Gabriele von Schrenck-Notzing (1872–1953) was a German baroness and 20th-century female aviator.

== Family ==
Born on 18 July 1872 in Stuttgart, Germany as Gabriele Siegle, Gabriele von Shrenck-Notzing was a daughter of Julie (Wetzel) von Siegle and Gustav von Siegle (1840-1905), an industrialist in Stuttgart, Germany who became co-owner of BASF, the German chemical manufacturer which would later become part of the chemical and pharmaceutical conglomerate IG Farben.

During her formative years, Gabriele Siegle primarily resided at the Villa Reinsburg in Stuttgart with her parents and seven siblings, but also spent part of this time with them at Friedensfels, the Siegle's estate in Germany's Upper Palatinate region. The family also summered at their Lake Starnberg home, Ammerland, also known as Villa Siegle. In 1887, her father was elected to the German Reichstag, representing Württemberg in Berlin from 1887-1898.

Of the seven Siegle siblings, Gabriele and her sisters, Dora (born 3 April 1877) and Margarete (born 23 August 1867), were the only three to survive until adulthood. All three then ultimately began their own families with Dora and Margarete marrying Fritz von Gemmingen-Hornberg and Karl von Ostertag, respectively, in Stuttgart on 7 July 1887 and at Ammerland on 1 October 1896, while Gabriele Siegle wed Baron Albert Freiherr von Schrenck-Notzing (1862-1929) in Stuttgart on 17 September 1892.
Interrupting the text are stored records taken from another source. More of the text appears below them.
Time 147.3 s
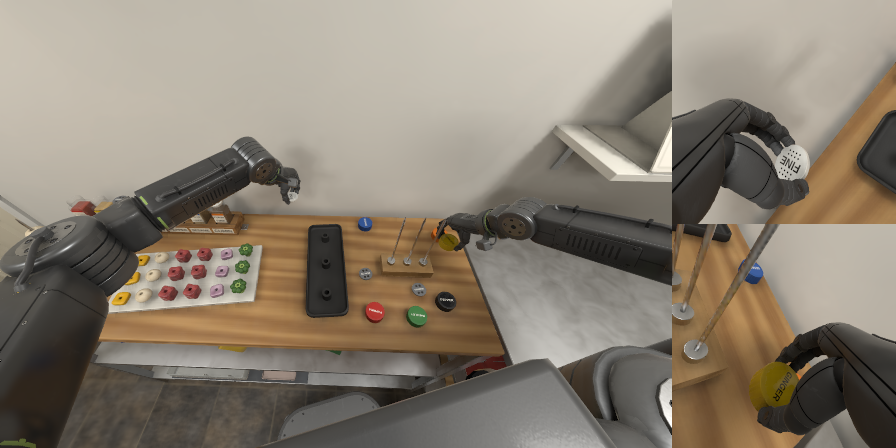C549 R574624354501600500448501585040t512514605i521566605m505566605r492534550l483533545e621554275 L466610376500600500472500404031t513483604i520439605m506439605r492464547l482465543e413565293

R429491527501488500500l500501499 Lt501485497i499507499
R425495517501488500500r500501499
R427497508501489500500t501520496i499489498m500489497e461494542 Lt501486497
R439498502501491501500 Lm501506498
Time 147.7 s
"A descendant of Bavarian Protestant nobility who had been knights of the Holy Roman Empire," according to Paul Gottfried, Raffensperger Professor of Humanities at Elizabethtown College in Pennsylvania, the Baron von Schrenck was also reportedly "a close friend of the author Thomas Mann. As aristocrats, the couple had the economic freedom to engage in professional and recreational pursuits that were beyond the means of most men and women of their era. A practicing psychologist in Munich, Baron von Schrenck also became a much-publicized researcher. Per the Guinness Book of World Records, he made history in 1896 as "the first referenced ... psychologist called upon to testify in a court of law." Also involved in the research of paranormal events, he studied the claims of mediums and other spiritualists during the early 1900s, and published the English translation of his book, Phenomena of Materialisation, in 1923. Baroness von Schrenck-Notzing is mentioned in this book as having attended the "Sitting of 11th September 1912" with her husband, and a "Mme. Bisson" and "Dr. Kafka" during which "control, illumination and hypnotisation" were investigated.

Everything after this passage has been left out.